Aria. She had been here. In my room. In my private space. The security of the De Luca family, the impenetrable fortress Alex was meant to command, had been breached by a woman he called a "vessel."

The truth, however, came at a party a month later. It was a formal gathering of the family's most important business associates at a private club downtown. Alex was the perfect host, his arm possessively around my waist, a smile fixed on his face for the public. But his eyes were distant.

I excused myself for a moment, seeking refuge on a dimly lit terrace. Through an open door to a private office, I heard his voice. He was speaking with Mark, his Consigliere.

"I can't get enough of her, Mark," Alex was saying, his voice rough with an emotion I hadn't heard in years. "She's fire. Real. Not like... a perfect statue."

My blood ran cold.

"The villa in Lake Como," Alex continued, "get it ready. After the baby is born, I'm setting her up there. Her and the kid."
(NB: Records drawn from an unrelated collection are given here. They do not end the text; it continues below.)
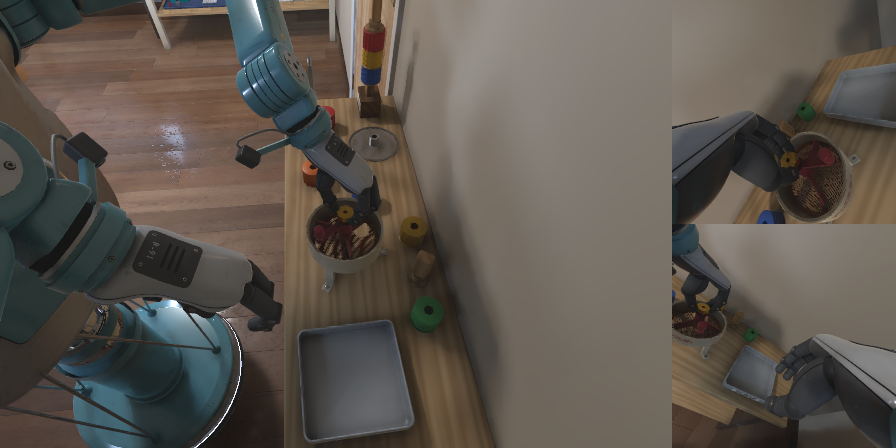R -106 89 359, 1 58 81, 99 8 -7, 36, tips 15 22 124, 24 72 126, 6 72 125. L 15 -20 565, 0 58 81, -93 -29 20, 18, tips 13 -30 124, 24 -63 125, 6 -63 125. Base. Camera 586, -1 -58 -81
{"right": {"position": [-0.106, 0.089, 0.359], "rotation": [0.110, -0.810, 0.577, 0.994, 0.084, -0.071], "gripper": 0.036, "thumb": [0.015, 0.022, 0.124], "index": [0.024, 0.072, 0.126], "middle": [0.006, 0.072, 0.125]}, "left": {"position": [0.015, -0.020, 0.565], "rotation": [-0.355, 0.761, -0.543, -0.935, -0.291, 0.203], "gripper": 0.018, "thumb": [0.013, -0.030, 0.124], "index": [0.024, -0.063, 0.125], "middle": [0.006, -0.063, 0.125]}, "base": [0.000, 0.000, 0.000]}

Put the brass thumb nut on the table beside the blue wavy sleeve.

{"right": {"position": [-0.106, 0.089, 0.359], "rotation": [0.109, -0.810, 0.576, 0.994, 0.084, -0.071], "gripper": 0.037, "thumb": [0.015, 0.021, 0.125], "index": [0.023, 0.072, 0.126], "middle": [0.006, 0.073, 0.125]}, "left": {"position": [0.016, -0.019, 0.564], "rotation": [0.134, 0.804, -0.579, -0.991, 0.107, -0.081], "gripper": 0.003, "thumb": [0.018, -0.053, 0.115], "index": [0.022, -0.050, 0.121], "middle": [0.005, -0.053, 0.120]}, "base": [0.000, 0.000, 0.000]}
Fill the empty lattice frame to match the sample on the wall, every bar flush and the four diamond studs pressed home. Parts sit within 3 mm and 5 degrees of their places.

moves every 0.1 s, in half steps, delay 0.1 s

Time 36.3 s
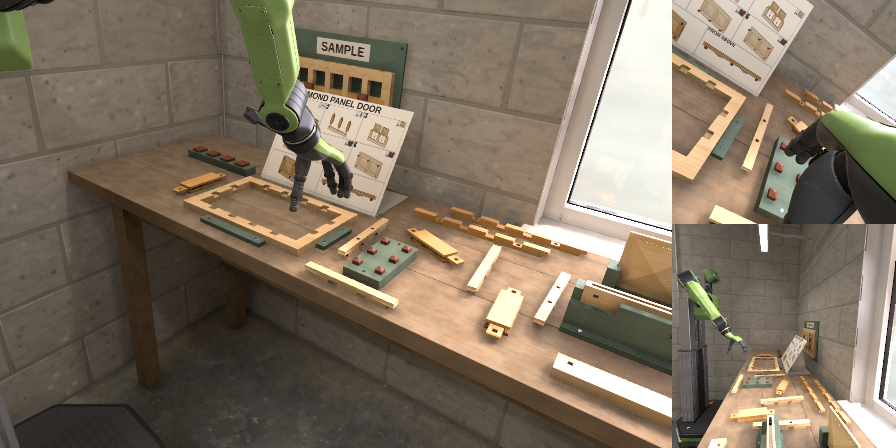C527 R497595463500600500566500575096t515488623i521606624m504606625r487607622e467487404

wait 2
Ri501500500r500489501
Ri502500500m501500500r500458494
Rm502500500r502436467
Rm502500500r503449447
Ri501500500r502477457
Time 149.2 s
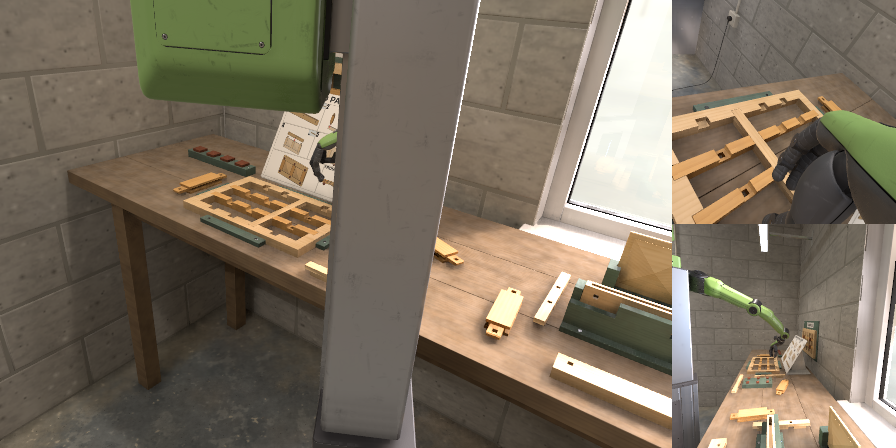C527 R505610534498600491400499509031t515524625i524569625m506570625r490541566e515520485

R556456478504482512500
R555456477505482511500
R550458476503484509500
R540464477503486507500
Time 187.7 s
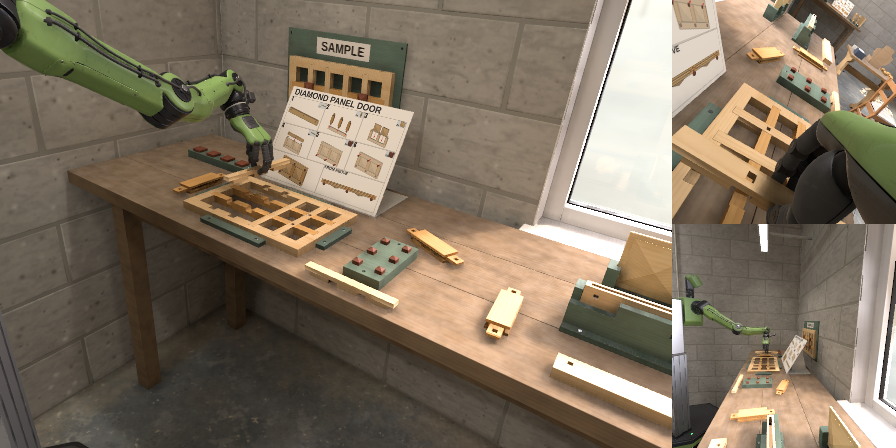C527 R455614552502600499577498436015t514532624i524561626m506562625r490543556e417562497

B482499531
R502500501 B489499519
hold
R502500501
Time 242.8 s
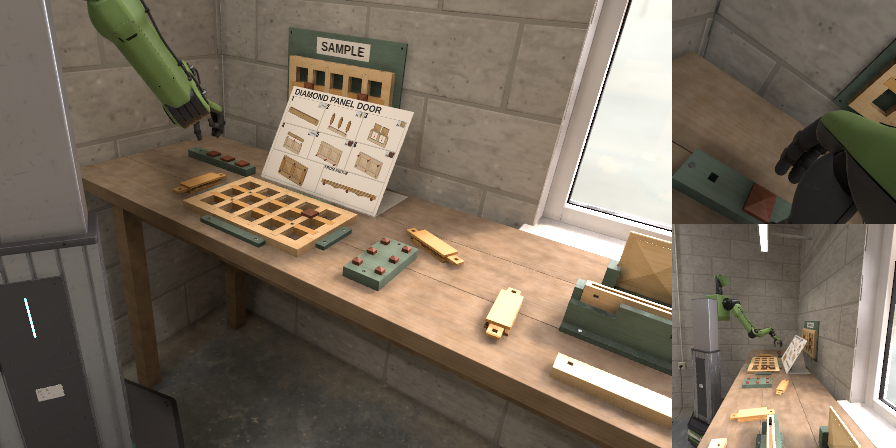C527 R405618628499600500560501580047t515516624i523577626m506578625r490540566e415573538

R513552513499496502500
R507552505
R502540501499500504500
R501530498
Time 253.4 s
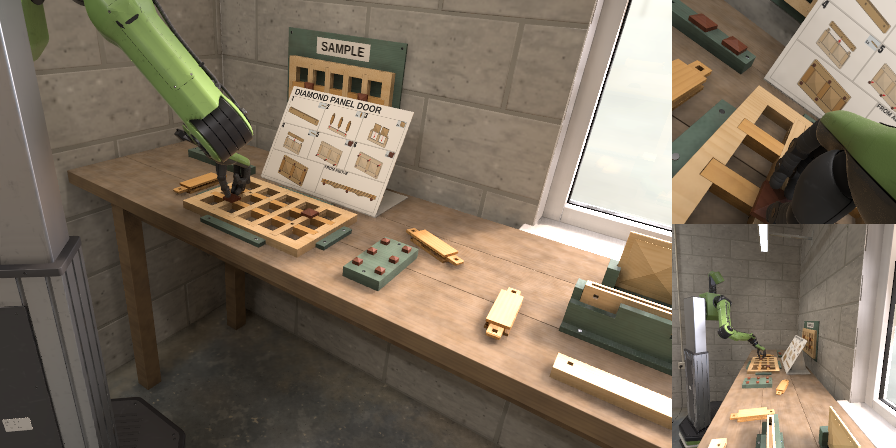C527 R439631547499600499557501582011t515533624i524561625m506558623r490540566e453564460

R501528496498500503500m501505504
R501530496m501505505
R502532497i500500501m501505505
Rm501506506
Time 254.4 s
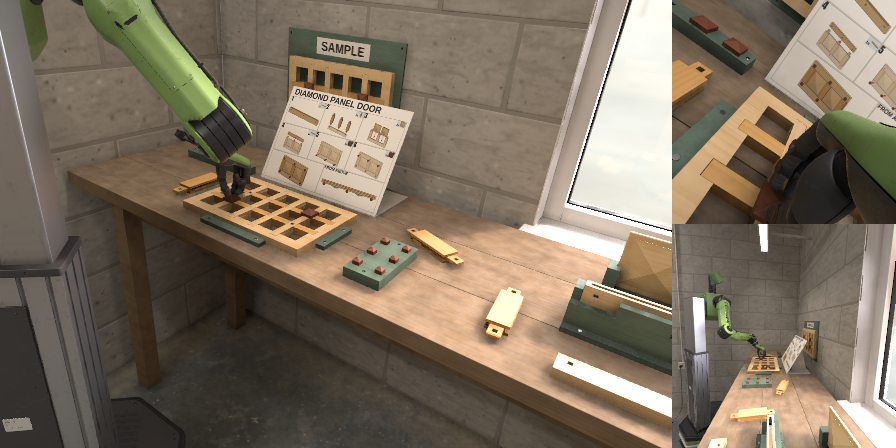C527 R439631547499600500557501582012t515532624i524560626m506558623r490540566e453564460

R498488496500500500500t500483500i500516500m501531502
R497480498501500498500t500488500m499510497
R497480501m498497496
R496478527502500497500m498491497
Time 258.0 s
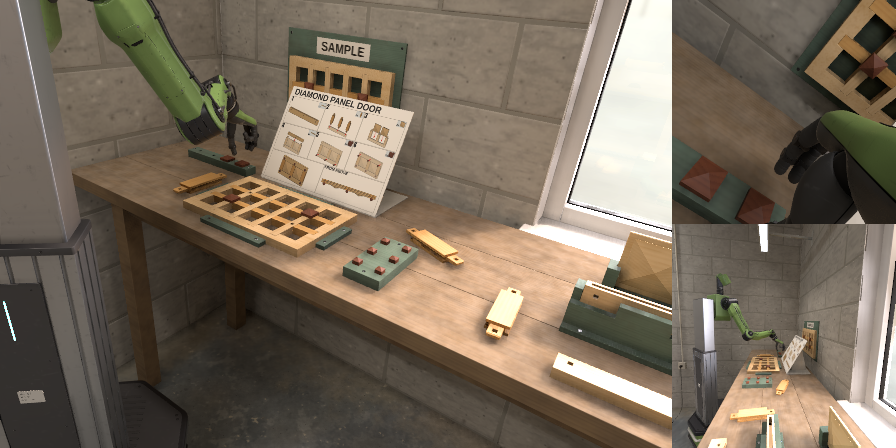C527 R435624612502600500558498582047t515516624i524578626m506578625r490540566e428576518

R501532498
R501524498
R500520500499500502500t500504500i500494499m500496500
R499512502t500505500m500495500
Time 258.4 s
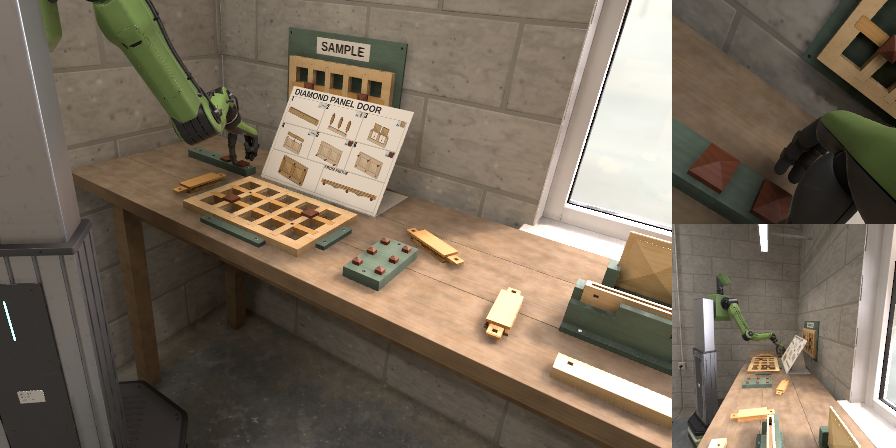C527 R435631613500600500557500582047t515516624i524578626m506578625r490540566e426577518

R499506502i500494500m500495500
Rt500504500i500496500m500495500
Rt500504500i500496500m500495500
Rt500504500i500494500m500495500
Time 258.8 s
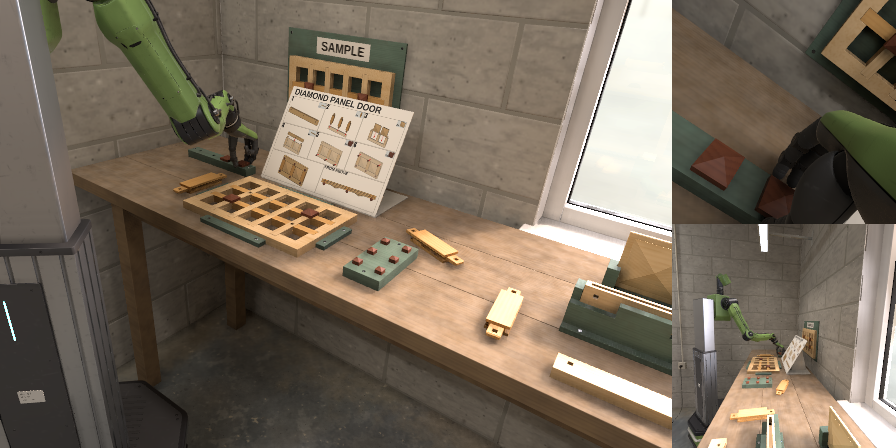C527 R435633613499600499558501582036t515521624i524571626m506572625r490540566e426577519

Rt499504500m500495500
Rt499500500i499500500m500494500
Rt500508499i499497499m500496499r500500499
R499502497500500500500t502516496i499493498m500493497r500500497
The villa. The one he'd promised me for our tenth anniversary. A place for *us*.

My hand trembled, and I knocked over a tray of empty glasses. They shattered on the stone floor. Alex and Mark fell silent. A second later, Alex appeared in the doorway, his face a mask of panic.

"Katarina. What are you doing here?"

"Who is she, Alex?" I whispered, the words catching in my throat.

"It's nothing," he hissed, grabbing my arm. "Aria is not here. You heard nothing. Mark," he barked over his shoulder, "this conversation never happened."

He pulled me away, his grip bruising. Later that night, when he thought I was asleep, I slipped his encrypted tablet from his briefcase. His password was still my birthday. The irony was a bitter pill.

There she was. Aria. Dozens of photos. Laughing in his car. Wearing his shirt in a bed that wasn't ours. And then I saw it: a folder labeled "Como." Inside were architectural plans for a nursery. Blueprints for a life that didn't include me.

The perfect statue had finally cracked. And I knew I couldn't just leave. In our world, wives of the Underboss don't just walk away. They disappear. But I would not be another victim. I would orchestrate my own exit, on my own terms, for the honor of a family he was so willing to betray.